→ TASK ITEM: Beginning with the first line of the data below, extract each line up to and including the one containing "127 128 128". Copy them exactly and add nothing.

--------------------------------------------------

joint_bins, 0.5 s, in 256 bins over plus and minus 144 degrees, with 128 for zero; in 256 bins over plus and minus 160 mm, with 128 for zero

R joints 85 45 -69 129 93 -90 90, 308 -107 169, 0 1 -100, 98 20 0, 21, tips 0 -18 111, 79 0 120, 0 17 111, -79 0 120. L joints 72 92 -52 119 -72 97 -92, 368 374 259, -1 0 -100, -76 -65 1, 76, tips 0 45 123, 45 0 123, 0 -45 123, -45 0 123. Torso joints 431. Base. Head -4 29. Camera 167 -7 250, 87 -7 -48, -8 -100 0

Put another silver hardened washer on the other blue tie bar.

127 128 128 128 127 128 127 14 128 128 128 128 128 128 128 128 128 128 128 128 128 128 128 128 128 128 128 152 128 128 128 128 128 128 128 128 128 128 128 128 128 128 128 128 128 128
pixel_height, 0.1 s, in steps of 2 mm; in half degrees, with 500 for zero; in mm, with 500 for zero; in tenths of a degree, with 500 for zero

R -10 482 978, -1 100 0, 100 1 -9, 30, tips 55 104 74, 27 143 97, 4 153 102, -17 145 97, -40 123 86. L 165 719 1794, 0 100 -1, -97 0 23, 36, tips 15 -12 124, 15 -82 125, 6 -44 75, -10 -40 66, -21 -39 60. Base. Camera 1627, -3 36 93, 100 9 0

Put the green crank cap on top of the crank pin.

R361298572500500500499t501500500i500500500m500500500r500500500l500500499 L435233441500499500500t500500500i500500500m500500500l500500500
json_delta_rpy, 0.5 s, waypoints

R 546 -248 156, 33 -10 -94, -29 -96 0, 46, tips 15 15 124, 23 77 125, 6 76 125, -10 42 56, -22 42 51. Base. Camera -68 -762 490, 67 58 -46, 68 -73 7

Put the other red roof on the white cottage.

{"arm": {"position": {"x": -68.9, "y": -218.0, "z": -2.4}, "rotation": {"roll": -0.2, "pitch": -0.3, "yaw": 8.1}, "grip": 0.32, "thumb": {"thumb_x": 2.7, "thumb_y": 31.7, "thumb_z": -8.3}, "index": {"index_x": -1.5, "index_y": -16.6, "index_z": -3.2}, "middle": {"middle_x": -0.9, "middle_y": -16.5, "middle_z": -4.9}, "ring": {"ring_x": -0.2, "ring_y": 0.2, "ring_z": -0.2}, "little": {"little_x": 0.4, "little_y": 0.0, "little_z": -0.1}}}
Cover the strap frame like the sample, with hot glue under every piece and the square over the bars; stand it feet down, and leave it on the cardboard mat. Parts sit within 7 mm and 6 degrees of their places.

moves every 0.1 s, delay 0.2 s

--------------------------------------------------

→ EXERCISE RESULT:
joint_bins, 0.5 s, in 256 bins over plus and minus 144 degrees, with 128 for zero; in 256 bins over plus and minus 160 mm, with 128 for zero

R joints 85 45 -69 129 93 -90 90, 308 -107 169, 0 1 -100, 98 20 0, 21, tips 0 -18 111, 79 0 120, 0 17 111, -79 0 120. L joints 72 92 -52 119 -72 97 -92, 368 374 259, -1 0 -100, -76 -65 1, 76, tips 0 45 123, 45 0 123, 0 -45 123, -45 0 123. Torso joints 431. Base. Head -4 29. Camera 167 -7 250, 87 -7 -48, -8 -100 0

Put another silver hardened washer on the other blue tie bar.

127 128 128 128 127 128 127 14 128 128 128 128 128 128 128 128 128 128 128 128 128 128 128 128 128 128 128 152 128 128 128 128 128 128 128 128 128 128 128 128 128 128 128 128 128 128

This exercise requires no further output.